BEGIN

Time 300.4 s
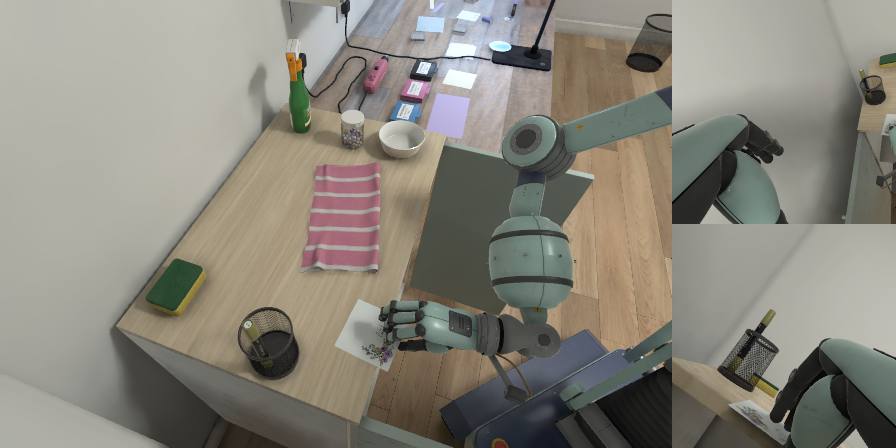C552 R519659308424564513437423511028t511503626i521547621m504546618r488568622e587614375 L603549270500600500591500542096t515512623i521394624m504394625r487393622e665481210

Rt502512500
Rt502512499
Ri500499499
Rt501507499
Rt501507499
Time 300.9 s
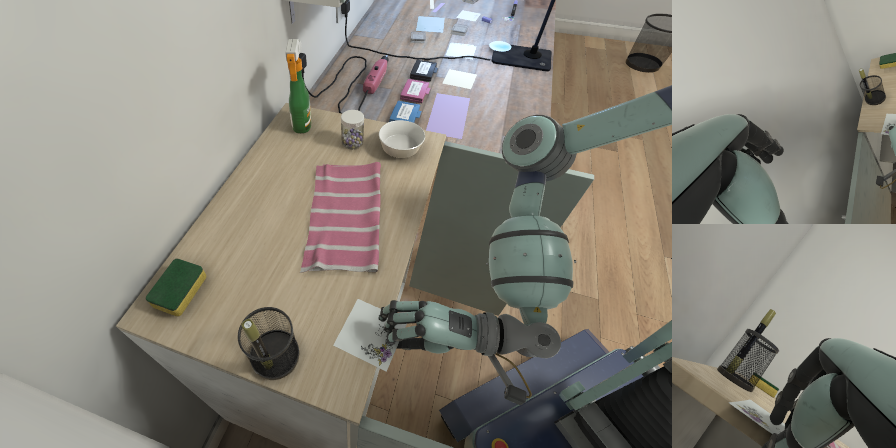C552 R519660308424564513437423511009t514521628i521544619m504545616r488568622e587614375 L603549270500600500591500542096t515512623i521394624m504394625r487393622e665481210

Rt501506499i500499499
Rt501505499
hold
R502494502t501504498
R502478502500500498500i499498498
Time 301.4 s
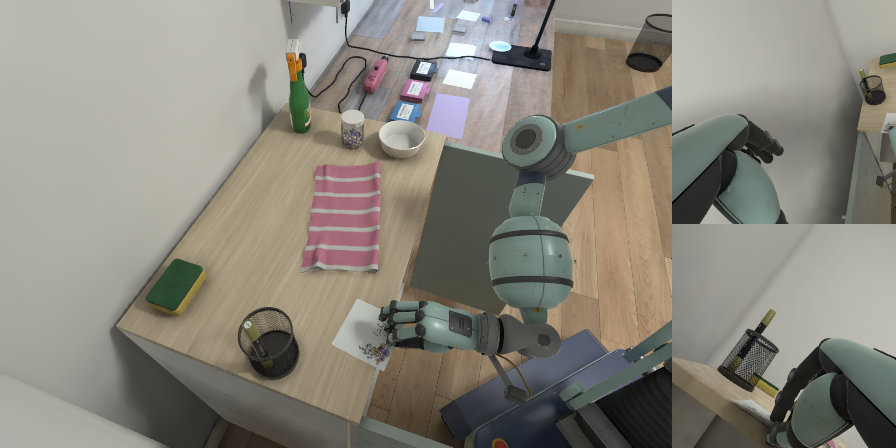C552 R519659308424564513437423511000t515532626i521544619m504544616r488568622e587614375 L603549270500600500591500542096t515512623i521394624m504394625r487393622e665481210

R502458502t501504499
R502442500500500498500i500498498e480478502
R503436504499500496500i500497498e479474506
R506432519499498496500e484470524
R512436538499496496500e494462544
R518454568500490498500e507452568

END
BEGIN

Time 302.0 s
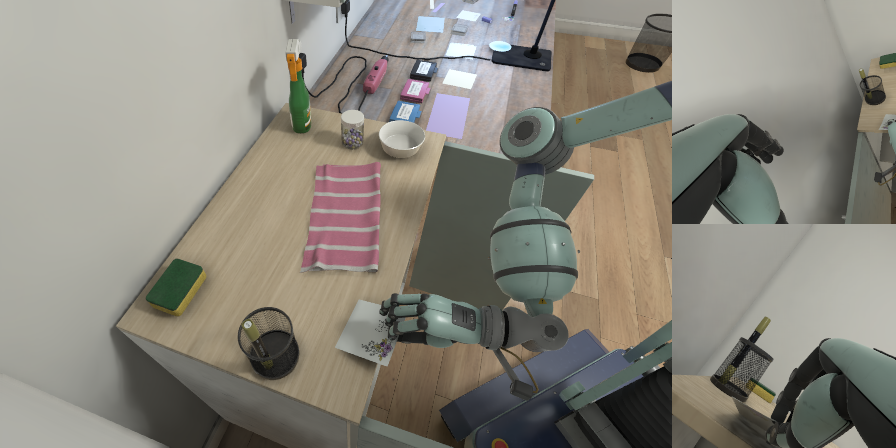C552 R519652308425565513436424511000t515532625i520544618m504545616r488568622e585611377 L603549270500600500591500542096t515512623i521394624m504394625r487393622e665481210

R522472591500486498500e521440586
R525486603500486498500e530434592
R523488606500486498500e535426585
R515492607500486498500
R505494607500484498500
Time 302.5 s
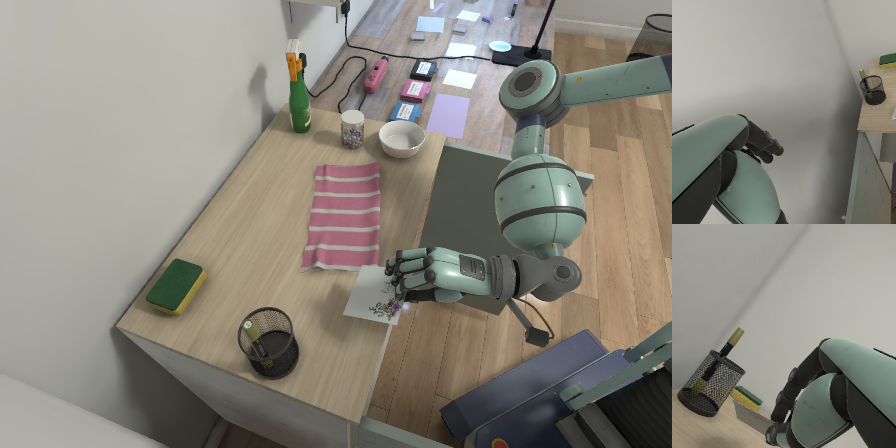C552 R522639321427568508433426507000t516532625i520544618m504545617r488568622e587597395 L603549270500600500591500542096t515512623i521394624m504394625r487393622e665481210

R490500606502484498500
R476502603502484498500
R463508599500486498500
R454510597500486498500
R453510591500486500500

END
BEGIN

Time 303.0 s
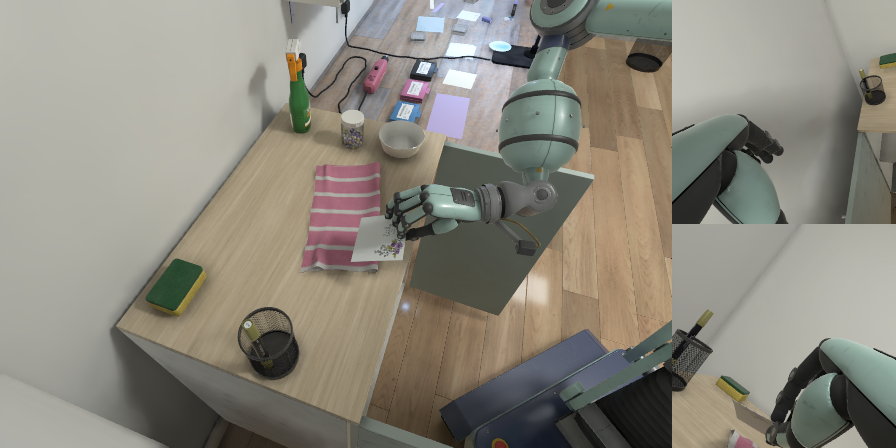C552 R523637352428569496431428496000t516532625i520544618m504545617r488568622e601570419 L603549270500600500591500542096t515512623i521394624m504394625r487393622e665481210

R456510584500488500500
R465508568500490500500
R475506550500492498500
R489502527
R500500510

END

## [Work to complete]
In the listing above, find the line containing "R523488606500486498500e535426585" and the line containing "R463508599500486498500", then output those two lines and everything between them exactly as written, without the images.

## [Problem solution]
R523488606500486498500e535426585
R515492607500486498500
R505494607500484498500
Time 302.5 s
C552 R522639321427568508433426507000t516532625i520544618m504545617r488568622e587597395 L603549270500600500591500542096t515512623i521394624m504394625r487393622e665481210

R490500606502484498500
R476502603502484498500
R463508599500486498500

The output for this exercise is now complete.